Diabetic nephropathy is a microvascular complication of diabetes. Specifically, it represents a major cause of morbidity and mortality in type 1 and type 2 diabetic subjects and has become the leading cause of end-stage renal disease in the Western world. Diabetic nephropathy appears to develop as a result of interactions between environmental insults and genetic susceptibility. Indeed, hyperglycemia is a clinical prerequisite for this complication, but it should be noted that only a subset of diabetic subjects will ultimately develop nephropathy. Over recent decades, cellular and molecular mechanisms underlying diabetic nephropathy have been increasingly delineated. In particular, diabetic kidney disease appears to occur as a result of the deleterious effects of both metabolic and hemodynamic insults, which at the cellular level lead to the activation of intracellular signaling pathways and transcription factors, thus triggering the production/release of cytokines, chemo-kines and growth factors, which mediate and/or amplify the renal damage.
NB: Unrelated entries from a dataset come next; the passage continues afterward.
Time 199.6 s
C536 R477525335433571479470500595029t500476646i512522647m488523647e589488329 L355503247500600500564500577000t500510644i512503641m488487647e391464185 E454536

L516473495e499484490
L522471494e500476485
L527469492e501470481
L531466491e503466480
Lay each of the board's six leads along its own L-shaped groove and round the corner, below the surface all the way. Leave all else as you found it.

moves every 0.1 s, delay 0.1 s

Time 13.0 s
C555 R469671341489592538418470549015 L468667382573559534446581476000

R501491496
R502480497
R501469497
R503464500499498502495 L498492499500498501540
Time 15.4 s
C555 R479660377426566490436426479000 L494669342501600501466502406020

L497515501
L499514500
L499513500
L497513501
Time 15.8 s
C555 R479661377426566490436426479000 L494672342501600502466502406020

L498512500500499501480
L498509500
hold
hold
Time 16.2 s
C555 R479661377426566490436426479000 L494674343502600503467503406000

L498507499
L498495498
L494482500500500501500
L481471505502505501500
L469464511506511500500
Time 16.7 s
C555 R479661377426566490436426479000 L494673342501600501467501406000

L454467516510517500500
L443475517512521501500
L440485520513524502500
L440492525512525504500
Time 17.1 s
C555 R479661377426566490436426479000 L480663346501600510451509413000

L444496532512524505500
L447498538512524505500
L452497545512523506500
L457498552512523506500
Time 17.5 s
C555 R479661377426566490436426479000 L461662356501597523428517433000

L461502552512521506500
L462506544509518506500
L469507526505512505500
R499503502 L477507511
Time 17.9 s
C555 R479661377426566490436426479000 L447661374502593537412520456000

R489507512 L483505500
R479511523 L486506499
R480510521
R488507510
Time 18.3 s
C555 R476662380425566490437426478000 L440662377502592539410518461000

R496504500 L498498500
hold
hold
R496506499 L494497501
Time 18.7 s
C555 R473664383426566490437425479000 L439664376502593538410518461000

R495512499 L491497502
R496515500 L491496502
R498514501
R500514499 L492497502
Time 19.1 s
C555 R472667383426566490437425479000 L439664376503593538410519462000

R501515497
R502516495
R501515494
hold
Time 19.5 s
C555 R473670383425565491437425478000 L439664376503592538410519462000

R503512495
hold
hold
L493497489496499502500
This ultimately leads to the structural and functional features characteristic of diabetic kidney disease. In the present review we summarize the evidence for key mediators of injury, which appear to be excellent treatment targets in diabetic nephropathy. The targets include various vasoactive hormones, the biochemical processes of the advanced glycation and protein kinase C. Furthermore, we review current and potentially new renoprotective therapies in the setting of diabetes.